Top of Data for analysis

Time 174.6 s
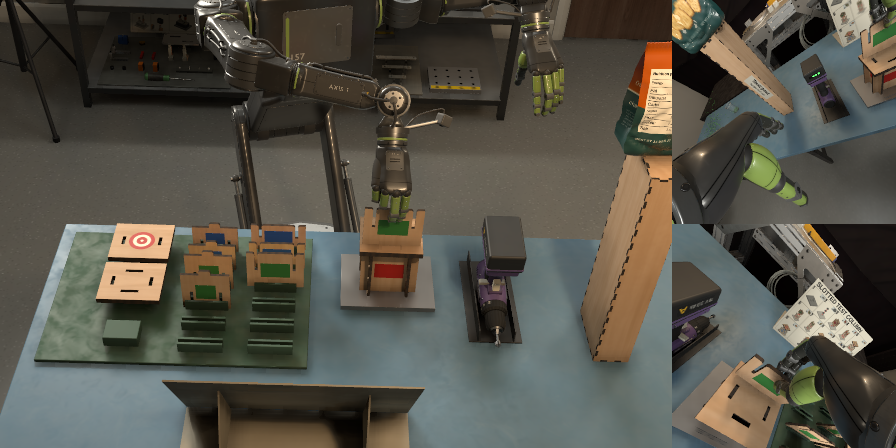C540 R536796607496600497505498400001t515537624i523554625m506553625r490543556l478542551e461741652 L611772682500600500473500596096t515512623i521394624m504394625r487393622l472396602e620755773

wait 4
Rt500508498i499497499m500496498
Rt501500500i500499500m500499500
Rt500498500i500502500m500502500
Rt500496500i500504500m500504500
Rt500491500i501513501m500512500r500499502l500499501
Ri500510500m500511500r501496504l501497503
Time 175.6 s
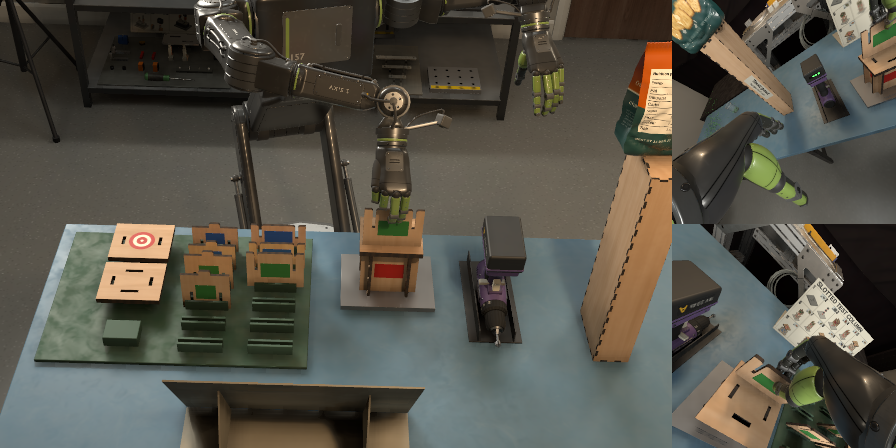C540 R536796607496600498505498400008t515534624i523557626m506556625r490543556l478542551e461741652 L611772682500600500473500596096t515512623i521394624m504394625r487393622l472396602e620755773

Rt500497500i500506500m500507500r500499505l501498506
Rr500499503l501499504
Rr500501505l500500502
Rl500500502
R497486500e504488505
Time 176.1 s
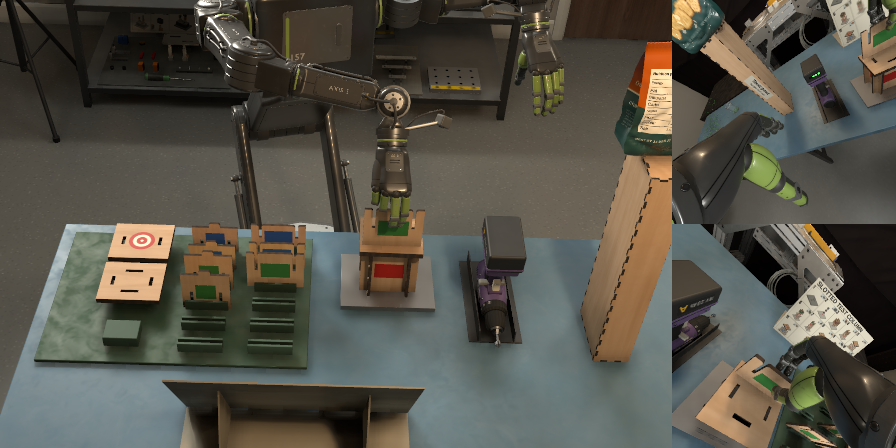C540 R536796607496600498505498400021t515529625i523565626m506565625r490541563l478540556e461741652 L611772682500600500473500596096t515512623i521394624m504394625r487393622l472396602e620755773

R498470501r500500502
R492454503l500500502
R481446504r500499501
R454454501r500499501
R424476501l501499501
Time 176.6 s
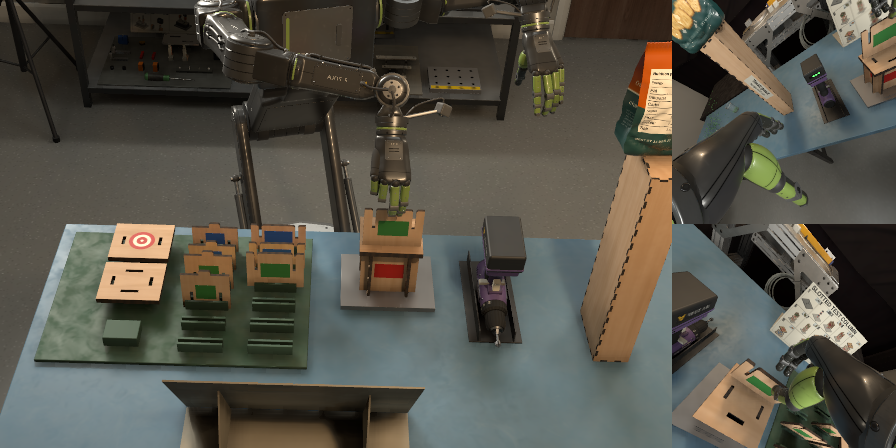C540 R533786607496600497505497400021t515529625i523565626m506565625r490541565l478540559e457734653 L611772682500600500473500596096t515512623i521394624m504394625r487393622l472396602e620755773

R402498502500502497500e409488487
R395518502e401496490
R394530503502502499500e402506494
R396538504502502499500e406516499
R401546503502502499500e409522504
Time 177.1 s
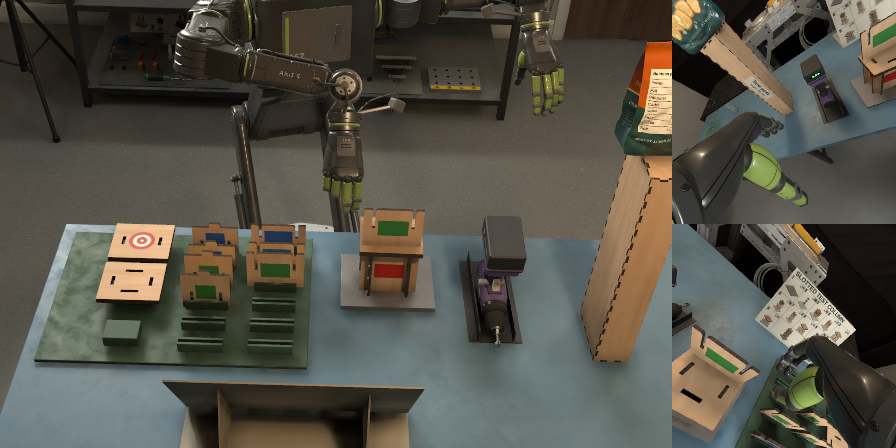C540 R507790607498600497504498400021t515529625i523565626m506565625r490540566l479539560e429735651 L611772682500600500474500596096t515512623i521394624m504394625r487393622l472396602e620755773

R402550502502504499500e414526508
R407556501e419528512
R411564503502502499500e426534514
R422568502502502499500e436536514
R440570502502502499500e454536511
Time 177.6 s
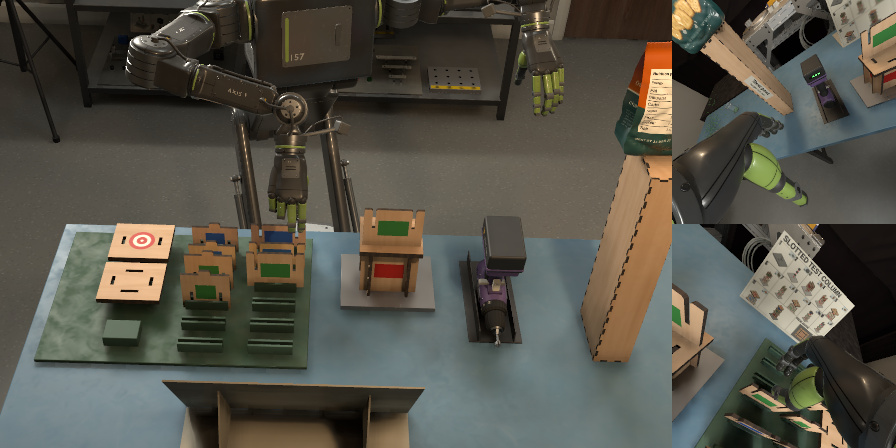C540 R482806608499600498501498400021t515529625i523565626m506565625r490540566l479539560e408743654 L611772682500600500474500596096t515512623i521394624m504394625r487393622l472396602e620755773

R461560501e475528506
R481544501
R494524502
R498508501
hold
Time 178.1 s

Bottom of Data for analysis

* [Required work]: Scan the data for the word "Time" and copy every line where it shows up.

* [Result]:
Time 174.6 s
Time 175.6 s
Time 176.1 s
Time 176.6 s
Time 177.1 s
Time 177.6 s
Time 178.1 s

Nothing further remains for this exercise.